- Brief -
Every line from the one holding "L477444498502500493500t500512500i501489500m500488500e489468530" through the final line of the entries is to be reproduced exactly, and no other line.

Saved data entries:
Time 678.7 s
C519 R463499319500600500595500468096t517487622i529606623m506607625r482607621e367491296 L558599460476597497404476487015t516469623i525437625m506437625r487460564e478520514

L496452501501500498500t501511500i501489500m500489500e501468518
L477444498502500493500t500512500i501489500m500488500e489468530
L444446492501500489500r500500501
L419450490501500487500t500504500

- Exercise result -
L477444498502500493500t500512500i501489500m500488500e489468530
L444446492501500489500r500500501
L419450490501500487500t500504500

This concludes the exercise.